Wednesday, 8 July 2009

The main thing to note is that the surrenders made so far by Gordon Brown over regulation were not inevitable.  They were merely that Gordon Brown didn’t dig his toes in and stick up for Britain.  Similarly with this.  The EU has absolutely no right arbitrarily to alter voting procedures.  They can only be doine by consent,.  He can withhold that consent if he wants.  

The terrible thing about this is that most European countries have no financial sector at all but they will be bribed and cajoled to back the Commision’s French-inspired plans to wreck 8% of our  whole economy. 

Christina

 TELEGRAPH 8.7.09
EU steps up assault on City ahead of Treasury White Paper
The European Union is considering a voting structure for its new apparatus of financial regulation that would make it almost impossible for Britain to block measures, even if they pose a major threat to the City of London.

 

By Ambrose Evans-Pritchard

EU leaders agreed in June to create three supra-national bodies with a full-time staff to oversee banking, insurance, and securities. These will have binding powers to impose rules for the first time, limiting the UK's Financial Services Authority to "day-to-day" management.

It had been assumed that the three bodies would take decisions be by qualified majority voting (QMV), the standard procedure for single market issues.

However, EU sources say the Commission is mulling a simple majority system, making it far harder for the UK to mount a "blocking minority" with like-minded allies. Malta or Slovenia would have the same voting weight on financial regulation as Britain, the world's banking capital.

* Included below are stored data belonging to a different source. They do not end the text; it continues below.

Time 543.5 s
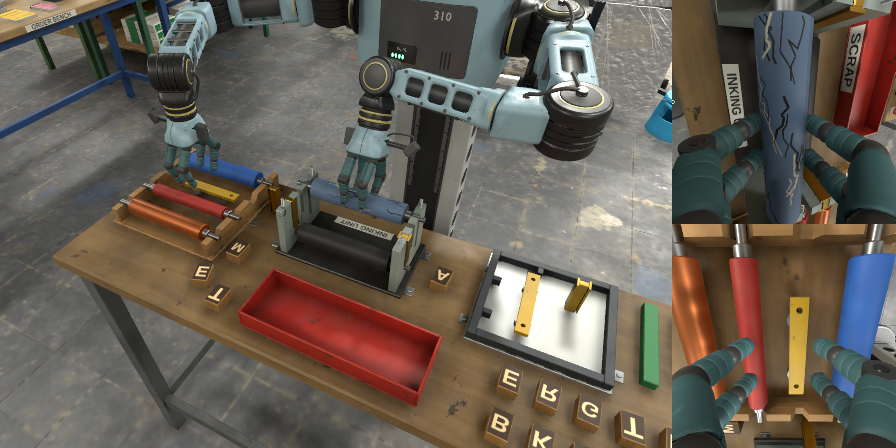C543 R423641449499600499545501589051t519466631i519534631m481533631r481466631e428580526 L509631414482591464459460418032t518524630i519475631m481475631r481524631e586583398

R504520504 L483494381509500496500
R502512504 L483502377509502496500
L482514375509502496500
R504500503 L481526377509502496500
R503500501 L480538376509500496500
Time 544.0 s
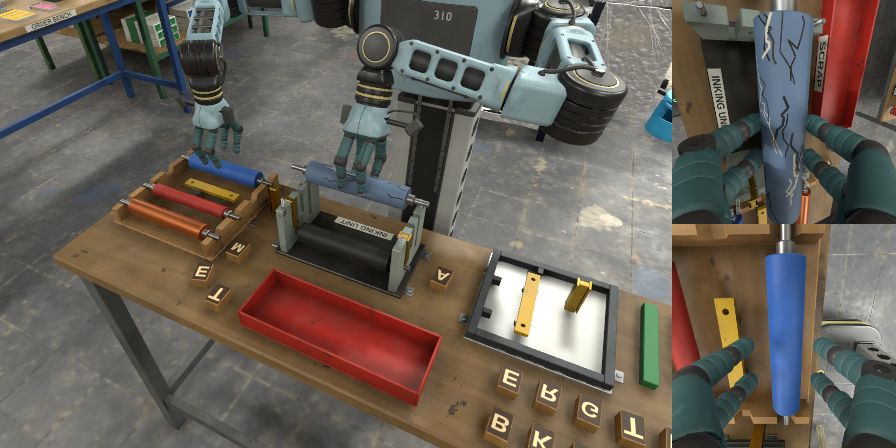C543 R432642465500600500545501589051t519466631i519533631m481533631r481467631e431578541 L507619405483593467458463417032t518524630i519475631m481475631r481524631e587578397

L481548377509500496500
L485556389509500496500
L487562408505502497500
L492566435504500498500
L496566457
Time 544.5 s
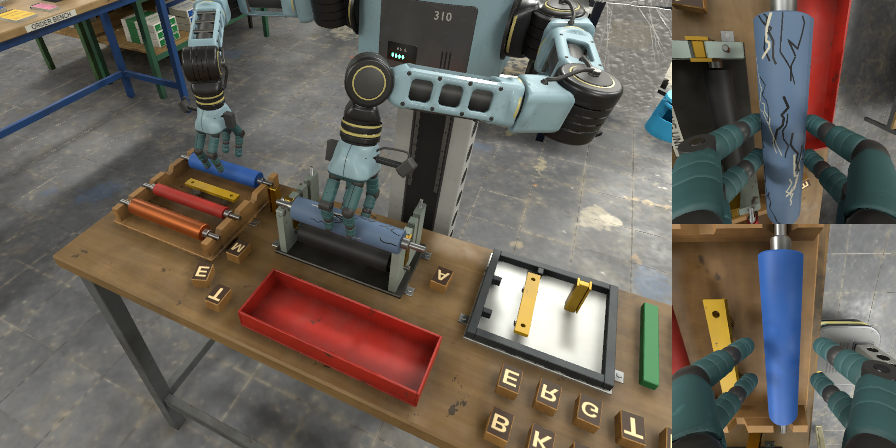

Mark Hoban, Shadow City Minister, said the switch to binding powers changes the game profoundly for Britain's financial services industry, which generates 7pc to 8pc of GDP.

"The City is very seriously concerned about this. At least qualified majority voting provides a checking mechanism, since we can build support from the Nordics and countries in Eastern Europe. Any move to a simple majority must be stopped," he said.
"The Government took off its eye off the ball at the G20 summit. It needs to mount a rear-guard action to defend the interests of London," he said.

Brussels has seized on the credit crisis to launch a raft of far-reaching measures that bring Britain's services industry under EU control. The regulatory blitz overshadows the Treasury's White Paper on Wednesday, and may explain why the Government is delaying the full overhaul of the industry until after the next election.

The Commission is racing to produce a draft law on the three new bodies by September, which will then go to Euro-MPs and EU ministers for approval. Sweden's EU presidency hopes to complete the process by the end of the year.

Sources say their powers will be "tightly circumscribed" to avoid intruding on the fiscal sovereignty of member states, but say the British Government has definitively accepted "the philosophy of a single rule-book".

"Whatever is done will be sound, safe, and proportionate," said one senior figure. "It would be silly to put forward proposals that damage London. We've been hearing for 10 years that EU rules will drive financial services out of Europe, yet over that time London has grown into the biggest capital market in the world." [ But that’s just what they are proposing -cs]

Brussels is also advancing a directive on hedge funds and private equity 
that draws heavily from French law and has alarmed the City. The FSA was largely excluded from the process, even though it is the world's premier regulator of hedge funds.

City Minister Lord Myners said the draft was "woefully short-sighted", needs "major surgery", and had been rushed through by countries with no financial industry to score political points.

"The UK has more skin in the game than other European countries," he said at a breakfast with the fund lobby AIMA. Some 80pc of Europe's hedge funds are in London.

Separately, the EU is drafting banking reforms that will adopt the Spanish system of "dynamic provisioning", which makes banks build up a safety buffer during boom times

2. The EU dog will not only bark but take a bite out of the City
Lord Myners told the European Commission on Tuesday that its daft, sorry draft, directive on hedge funds needs "major surgery".

 

By Damian Reece 

But the EU is holding the scalpel and isn't about to wield it in our favour. Britain's influence to disrupt the recidivist activity of European protectionists has been waning for years under Labour.

The EU's attempt to further regulate hedge funds is just the latest example. Hedge funds played a walk on part in the credit crunch relative to banks, regulators and borrowers, be they consumers or corporates.

They're still called "alternative" investments, even though they're as mainstream as any. Like it or not, they have come to serve a crucial purpose for the institutions where our pensions and savings are held which need to diversify in the search for returns. They're also an important part of the economy's plumbing.

This directive, which seeks to shackle legitimate financial freedoms, will eventually hit us all, not just managers of hedge funds. But it will also damage our economy. London has become home to the world's largest pool of assets under management precisely because we operate under the world's most sensible and sane rules, a rare regulatory success story.

But as we report today, the EU is already planning to change its voting rules to strengthen its position and leave us even more emasculated. We simply won't have the power to change policies, such as the draft directive on hedge funds, as regulations will be voted through by simple majority, making blocking minorities nearly impossible to engineer.

Labour conveniently signed up to the EU's new triple-headed dog of supra-national regulation last month. With these new voting rules, that dog will not only bark but will have a rabid bite as well.